What is colon cancer?
Colon cancer is cancer that forms in the colon. The colon, also known as the large intestine or bowel, is part of the digestive system and removes water from digested food before it’s excreted as feces. Both men and women can get it, but it occurs more frequently in men over 50 and women over 60.
What causes colon cancer?
The exact cause of colon cancer isn’t known, but a few factors may increase a person’s chance of developing it:
- African Americans are at higher risk for colon cancer than Caucasians.
- Personal history – People with family members who had colon polyps or colorectal (colon or rectal) cancer are at higher risk for colon cancer.
- Diseases and conditions – Ulcerative colitis and Crohn’s disease cause inflammation in the colon; hereditary nonpolyposis colon cancer (HNPCC); and familial adenomatous polyposis (FAP), a disorder that causes colon polyps to form, can all lead to it. Other predisposing factors include benign tumors such as leiomyomas, lipomas, lymphangiomas, dermoid cysts, or neurofibromas.
What are the symptoms of colon cancer?
Symptoms may include:
– Abdominal pain
– Loss of appetite
– Unexplained weight loss
– Rectal bleeding when passing stool
– Dark, tarry stool
– Narrow stools that are difficult to expel
– Gas or cramping in the abdomen or lower back
To prevent colon cancer, it’s essential to get screened for colon polyps. Although it is often called “the silent killer,” early detection through routine screenings may provide an opportunity for successful treatment before the disease becomes life-threatening. If colon polyps are found during colonoscopy, removing them can reduce colon cancer risk by up to 90%.
What is a colonoscopy?
A colonoscopy is a medical procedure for people with current or past symptoms. It is also recommended to prevent those with an increased risk of colon cancer, such as those with a family history of colon cancer.
The colonoscopy process generally begins by going to the doctor’s office and taking a stool sample. The patient will then eat a laxative-heavy diet that night and all day the next day in preparation for the colonoscopy. This may mean avoiding things like seeds, nuts, corn, raw fruits, vegetables, red meat, and dairy products, among other foods. A long list of medications will also need to be avoided since these can cause issues during the colonoscopy process.
Before a colonoscopy, a colon cancer patient will visit a colon and rectal surgeon to ensure a colonoscopy is an appropriate option for addressing symptoms or concerns. This may be done by biopsy of any suspected polyps before going forward with the colonoscopy.
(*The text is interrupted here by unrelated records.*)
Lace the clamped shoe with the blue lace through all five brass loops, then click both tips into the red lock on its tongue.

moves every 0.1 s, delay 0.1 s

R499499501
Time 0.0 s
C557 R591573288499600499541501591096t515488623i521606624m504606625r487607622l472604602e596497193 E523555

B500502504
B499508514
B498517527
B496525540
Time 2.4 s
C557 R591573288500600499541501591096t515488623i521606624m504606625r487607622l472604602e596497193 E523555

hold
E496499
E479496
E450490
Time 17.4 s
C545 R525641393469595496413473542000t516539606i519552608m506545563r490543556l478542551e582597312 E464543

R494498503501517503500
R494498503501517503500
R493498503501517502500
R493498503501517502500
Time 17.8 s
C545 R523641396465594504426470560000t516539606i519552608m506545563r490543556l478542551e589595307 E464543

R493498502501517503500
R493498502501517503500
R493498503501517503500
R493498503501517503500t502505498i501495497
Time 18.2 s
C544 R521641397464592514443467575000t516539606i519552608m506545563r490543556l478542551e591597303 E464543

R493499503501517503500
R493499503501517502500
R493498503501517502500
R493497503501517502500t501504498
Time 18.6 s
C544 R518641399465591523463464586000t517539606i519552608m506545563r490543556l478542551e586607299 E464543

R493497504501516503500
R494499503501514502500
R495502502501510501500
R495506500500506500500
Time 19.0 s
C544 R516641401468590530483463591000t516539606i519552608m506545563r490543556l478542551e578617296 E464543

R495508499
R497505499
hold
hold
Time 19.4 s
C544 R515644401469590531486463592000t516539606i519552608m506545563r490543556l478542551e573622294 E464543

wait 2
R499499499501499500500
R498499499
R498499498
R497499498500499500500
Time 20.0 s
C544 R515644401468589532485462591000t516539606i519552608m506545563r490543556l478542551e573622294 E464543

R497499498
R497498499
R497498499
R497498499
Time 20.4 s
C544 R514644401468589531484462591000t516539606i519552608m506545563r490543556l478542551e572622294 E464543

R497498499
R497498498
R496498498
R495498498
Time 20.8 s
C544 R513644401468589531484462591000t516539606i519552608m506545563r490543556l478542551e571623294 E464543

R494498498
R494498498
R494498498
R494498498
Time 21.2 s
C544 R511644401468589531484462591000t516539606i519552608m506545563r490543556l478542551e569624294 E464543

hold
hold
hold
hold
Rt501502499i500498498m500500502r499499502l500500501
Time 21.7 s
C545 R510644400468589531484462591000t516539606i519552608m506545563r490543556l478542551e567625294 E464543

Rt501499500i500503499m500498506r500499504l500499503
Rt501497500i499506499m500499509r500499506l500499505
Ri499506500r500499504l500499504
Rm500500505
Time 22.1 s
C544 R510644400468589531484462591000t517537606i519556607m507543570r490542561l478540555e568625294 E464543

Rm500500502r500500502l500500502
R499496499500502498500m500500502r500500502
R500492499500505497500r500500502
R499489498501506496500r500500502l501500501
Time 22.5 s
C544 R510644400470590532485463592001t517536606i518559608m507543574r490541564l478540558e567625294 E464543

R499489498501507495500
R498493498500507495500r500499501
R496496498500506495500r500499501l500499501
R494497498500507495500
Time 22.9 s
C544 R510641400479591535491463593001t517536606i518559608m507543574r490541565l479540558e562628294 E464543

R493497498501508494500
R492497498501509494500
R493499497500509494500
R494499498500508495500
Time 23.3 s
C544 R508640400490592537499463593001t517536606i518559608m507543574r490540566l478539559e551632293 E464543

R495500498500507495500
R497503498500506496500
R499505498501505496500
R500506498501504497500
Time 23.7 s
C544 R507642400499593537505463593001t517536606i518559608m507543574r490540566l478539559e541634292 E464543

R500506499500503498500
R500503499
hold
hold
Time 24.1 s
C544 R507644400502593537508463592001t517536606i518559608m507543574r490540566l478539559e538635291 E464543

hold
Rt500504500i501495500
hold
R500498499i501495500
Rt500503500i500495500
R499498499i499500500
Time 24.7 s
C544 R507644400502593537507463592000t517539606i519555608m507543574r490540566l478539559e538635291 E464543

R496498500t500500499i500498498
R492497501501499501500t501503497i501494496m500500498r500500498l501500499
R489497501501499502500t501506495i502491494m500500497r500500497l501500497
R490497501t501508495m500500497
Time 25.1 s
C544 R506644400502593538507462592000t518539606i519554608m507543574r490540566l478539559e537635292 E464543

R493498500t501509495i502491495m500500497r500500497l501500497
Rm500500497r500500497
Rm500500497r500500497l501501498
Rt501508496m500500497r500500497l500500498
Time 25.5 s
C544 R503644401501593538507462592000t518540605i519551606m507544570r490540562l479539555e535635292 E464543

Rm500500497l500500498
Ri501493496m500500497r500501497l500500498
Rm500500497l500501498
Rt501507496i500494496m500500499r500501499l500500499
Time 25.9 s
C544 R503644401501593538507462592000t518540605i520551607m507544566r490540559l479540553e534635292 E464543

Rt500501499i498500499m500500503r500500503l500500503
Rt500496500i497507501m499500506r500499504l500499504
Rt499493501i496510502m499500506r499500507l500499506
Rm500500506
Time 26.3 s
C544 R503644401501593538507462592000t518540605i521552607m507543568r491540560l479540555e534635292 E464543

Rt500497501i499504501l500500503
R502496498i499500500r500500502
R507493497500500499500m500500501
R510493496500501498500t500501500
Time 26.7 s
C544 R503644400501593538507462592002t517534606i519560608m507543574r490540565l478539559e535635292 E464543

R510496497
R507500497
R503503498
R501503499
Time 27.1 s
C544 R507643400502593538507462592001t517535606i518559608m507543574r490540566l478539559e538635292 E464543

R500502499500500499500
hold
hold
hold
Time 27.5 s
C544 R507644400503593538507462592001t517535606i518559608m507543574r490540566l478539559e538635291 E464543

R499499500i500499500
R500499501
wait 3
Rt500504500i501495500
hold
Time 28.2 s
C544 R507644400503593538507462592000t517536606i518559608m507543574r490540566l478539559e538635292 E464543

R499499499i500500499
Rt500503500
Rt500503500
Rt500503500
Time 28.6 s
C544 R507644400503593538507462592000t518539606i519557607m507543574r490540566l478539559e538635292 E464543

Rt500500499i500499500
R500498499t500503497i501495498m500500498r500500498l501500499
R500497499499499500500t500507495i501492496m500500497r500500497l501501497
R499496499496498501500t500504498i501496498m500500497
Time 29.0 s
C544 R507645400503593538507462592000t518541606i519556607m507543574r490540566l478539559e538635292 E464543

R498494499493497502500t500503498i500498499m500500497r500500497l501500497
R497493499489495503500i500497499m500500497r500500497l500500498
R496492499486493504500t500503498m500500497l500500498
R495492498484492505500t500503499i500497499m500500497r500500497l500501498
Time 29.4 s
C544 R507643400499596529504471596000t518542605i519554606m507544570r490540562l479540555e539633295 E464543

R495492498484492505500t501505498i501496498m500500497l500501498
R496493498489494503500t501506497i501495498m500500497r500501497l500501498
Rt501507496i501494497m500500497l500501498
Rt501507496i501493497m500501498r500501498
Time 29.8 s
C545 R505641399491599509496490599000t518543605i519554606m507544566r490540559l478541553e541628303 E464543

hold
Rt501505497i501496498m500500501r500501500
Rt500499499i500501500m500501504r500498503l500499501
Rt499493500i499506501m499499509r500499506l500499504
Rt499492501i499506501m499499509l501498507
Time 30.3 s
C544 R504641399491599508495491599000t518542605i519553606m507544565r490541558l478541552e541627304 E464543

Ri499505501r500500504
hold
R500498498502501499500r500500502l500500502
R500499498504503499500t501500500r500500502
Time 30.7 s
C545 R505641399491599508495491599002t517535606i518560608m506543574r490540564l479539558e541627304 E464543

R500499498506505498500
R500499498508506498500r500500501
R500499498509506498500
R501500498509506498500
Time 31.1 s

Then, on the morning of colonoscopy day, the patient typically eliminates all food from their system. Some choose to eat lightly beforehand since they may not have eaten anything for up to 24 hours already. They are then given medication to make them sleepy and numb before surgery.
The colon and the rectal surgeon perform a colonoscopy through the anus while looking at a screen directly in front of them, inserting a thin, flexible tube with a camera and light that emits images onto the screen. Many colon cancer patients report little to no pain during colonoscopy, but discomfort is possible.
The colon and rectal surgeon may remove any polyps or growths found during colonoscopy or will remove a sample of tissue for testing if they suspect colon cancer. The colon and the rectal surgeon then fill out a form before sending the patient home with medication for recovery.
It typically takes about 30 minutes to perform a colonoscopy from when the patient enters the operating room until they leave it—although some people may take more than one hour. A colonoscopy does not require hospitalization, so those who have access to recovery rooms or private homes should plan accordingly.
After the colonoscopy, expect to pass black stool and/or blood for one day. This is normal and typically subsides within a few days. Patients should not be afraid of colon cancer symptoms because colonoscopies are the best way to address concerns and detect it early. Colon cancer symptoms will last longer than the recovery after colonoscopy, so scheduling time off work and home is essential if needed.
A follow-up visit with your doctor’s office is mandatory after receiving results from a colonoscopy procedure in order for you to learn more about any abnormalities found during colonoscopy surgery, including their potential risk of being colon cancer. If colon cancer is suspected, additional testing will be required. Colon cancer risks may also be reduced through colonoscopies and other preventative measures like exercise, diet, and smoking cessation.
The colonoscopy procedure is the most accurate way to check for colon cancer at its earliest stages. A colonoscopy can detect many colon cancers or abnormal growths before they become life-threatening—which is why it’s crucial to schedule colonoscopies as recommended by your doctor.
While colon cancer screenings are not 100% effective in preventing colon cancer, discussing colon cancer symptoms with a doctor specializing in colon and rectal treatment is the best first step toward proper diagnosis and patient recovery after colonoscopy surgery.